Su búsqueda, como ya es habitual, va a ser acusada de plebeya. Pero no se trató de una revuelta plebeya, ni de la proposición intelectual de un arte popular que hubiera que oponer al áulico. Al contrario: en la base de su revolución hay un profundo conocimiento del arte, de los hechos, de las obras, de las escuelas, de las discusiones entonces frecuentes: un elevado conocimiento cultural e histórico. No plebeyo, sino de ánimo popular, como de quien ha entendido cuál es la fuente de verdad en la que conviene beber: tocar en tierra para sacar de ella linfa y sangre. Ciertamente, no es casualidad que hayan sido Géricault y Courbet quienes sacaran a Caravaggio de los desvanes de los museos; y que antes aún que ellos haya sido David quien tuviera un pensamiento caravaggesco, inspirándose en el San Mateo de Caravaggio para el gesto de Martin d'Auch en el Juramento del Juego de pelota (y confesando haber sido atraído, en aquellos años juveniles, por las obras " brutalement exécutées, mais pleines de mérite" de Caravaggio).
Es notable el hecho de que en tiempos de total olvido del arte italiano de la segunda mitad del siglo XVI, y del XVII, en medio de la casi total ausencia de textos críticos e historiográficos, entre las informaciones falsas, incompletas, simplistas y de mero oído, hayan sido los pintores quienes buscaran sus ascendientes y por sí solos sacaran sus consecuencias, introduciendo elementos culturales de relación ideal con otras empresas referentes a la misma exigencia.

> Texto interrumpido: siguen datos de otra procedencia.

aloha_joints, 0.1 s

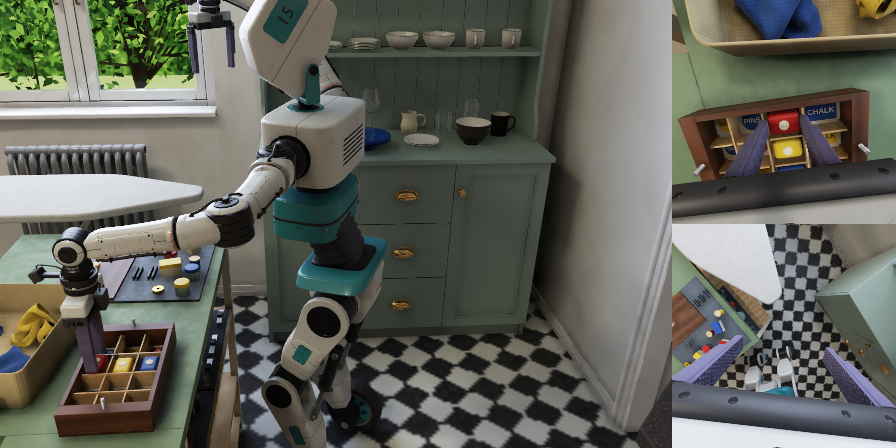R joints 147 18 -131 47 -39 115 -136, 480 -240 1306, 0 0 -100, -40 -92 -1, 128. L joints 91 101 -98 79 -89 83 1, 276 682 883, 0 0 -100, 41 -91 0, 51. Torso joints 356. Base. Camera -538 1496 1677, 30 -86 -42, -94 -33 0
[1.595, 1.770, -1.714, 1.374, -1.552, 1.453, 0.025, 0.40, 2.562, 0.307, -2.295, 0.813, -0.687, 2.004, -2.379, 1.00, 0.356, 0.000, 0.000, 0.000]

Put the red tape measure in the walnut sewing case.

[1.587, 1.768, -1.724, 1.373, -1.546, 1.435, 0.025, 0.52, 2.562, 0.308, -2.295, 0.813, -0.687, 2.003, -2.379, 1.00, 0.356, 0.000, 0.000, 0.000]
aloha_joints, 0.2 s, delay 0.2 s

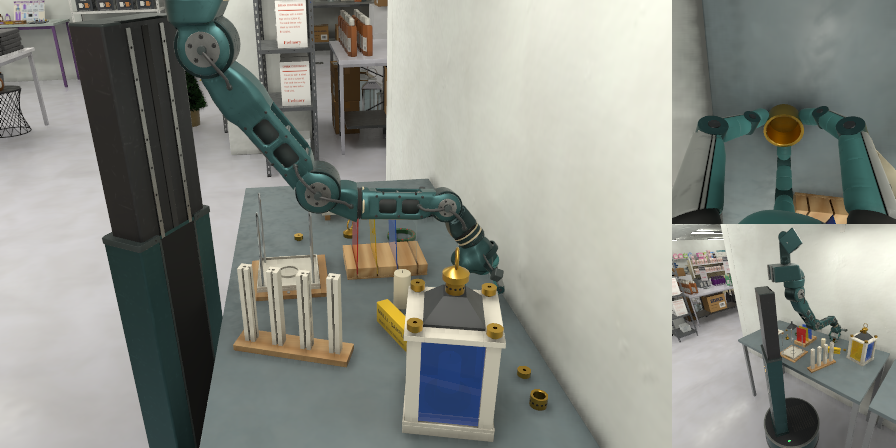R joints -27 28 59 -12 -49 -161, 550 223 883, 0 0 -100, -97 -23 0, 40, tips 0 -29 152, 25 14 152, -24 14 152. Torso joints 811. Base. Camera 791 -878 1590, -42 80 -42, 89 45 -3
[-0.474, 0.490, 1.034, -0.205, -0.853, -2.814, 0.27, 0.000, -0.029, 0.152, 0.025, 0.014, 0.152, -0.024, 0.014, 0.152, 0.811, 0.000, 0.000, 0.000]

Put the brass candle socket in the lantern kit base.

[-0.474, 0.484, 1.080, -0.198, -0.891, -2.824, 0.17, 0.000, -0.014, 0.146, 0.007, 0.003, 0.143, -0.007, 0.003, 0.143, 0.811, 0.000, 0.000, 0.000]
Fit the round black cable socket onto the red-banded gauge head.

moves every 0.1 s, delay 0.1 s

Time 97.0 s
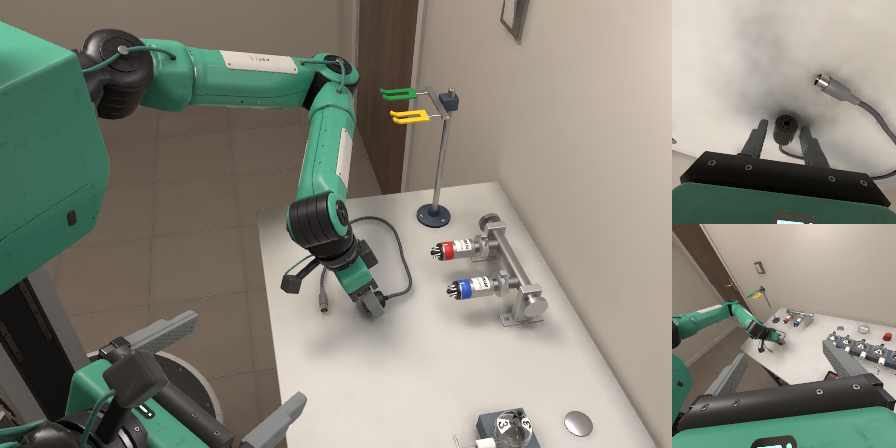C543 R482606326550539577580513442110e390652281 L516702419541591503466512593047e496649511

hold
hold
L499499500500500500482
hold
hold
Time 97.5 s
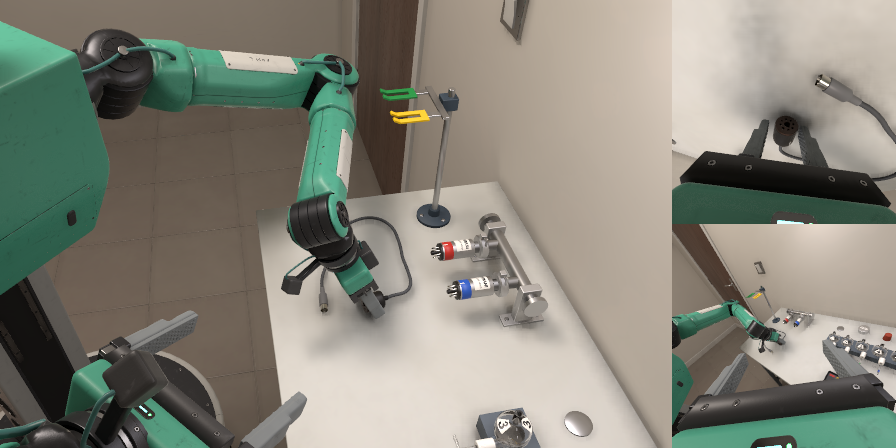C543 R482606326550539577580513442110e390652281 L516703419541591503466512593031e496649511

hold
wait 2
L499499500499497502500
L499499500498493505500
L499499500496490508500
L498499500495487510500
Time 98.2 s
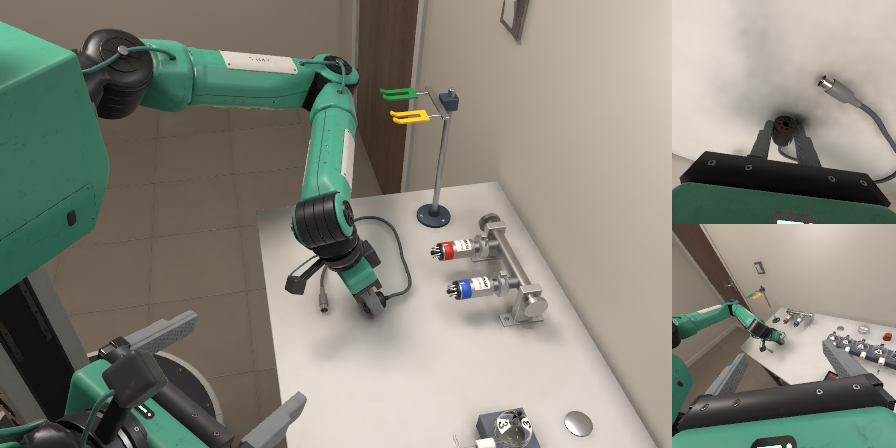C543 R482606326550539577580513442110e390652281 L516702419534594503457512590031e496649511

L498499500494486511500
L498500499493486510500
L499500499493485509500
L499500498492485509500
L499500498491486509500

Su trayectoria, una vez llegado a Roma, es semejante a la de tantos otros. "Sin dinero y pésimamente vestido", miseria, enfermedades, asilo en el hospital de los pobres; trabajuchos de taller con este p aquel pintor, cabezas a un "grosso" [un ochavo] cada una, copias, etc.: para vivir apenas, y mal. Pero también pintaba, por cuenta propia, cuadros de naturalezas muertas y de género, figuras de medio cuerpo de tema "cortado", breve, "ni siquiera en condiciones de recibir un título" [Longhi], temas de la calle. Pero ése es su descubrimiento: sus personajes mitológicos y, más adelante, sus santos, no descenderán a su taller de ningún Olimpo ni de un Empíreo: serán los mismos hombres con quienes mantiene intercambio de juventud y de vida. Porque el mundo está sembrado de dioses, de santos y de héroes, en las calles, en las casas, en los estadios, en los talleres, en los mesones.
Sus malévolos biógrafos y los historiadores de la época, quiéranlo o no, deben darse cuenta de que el joven lleva el diablo en el cuerpo. ¿El tema? Todo es un tema. ¿La "historia"? No la necesita. ¿Las leyes académicas? Inútiles. Puede estructurarse una escena compleja a través de un movimiento de brazos, una inclinación de la cabeza, una vuelta de pliegues. Cada parte contiene en sí la estructura general.
Se trata de elaboraciones en las que, a la simplicidad aparente, corresponden una articulación imaginativa pero controlada, una ciencia de ritmos, de acordes, de correspondencia entre los espacios, una sabia distribución de los acentos, un dibujo extremadamente cuidado y sensible. Pintura que no es tosca, ni incorrecta, ni improvisada. Y no faltó quien llegara a observarlo ya que Caravaggio, dejando atrás a muchos "maestros" acreditados, consiguió obtener cuando apenas superaba los veinte años un importante encargo para la capilla Contarelli en San Luis de los Franceses, en competencia con aquel Caballero de Arpiño (José Cesari, llamado "Cavalier d'Arpiño") en cuyo taller había sido hasta poco antes primer trabajador.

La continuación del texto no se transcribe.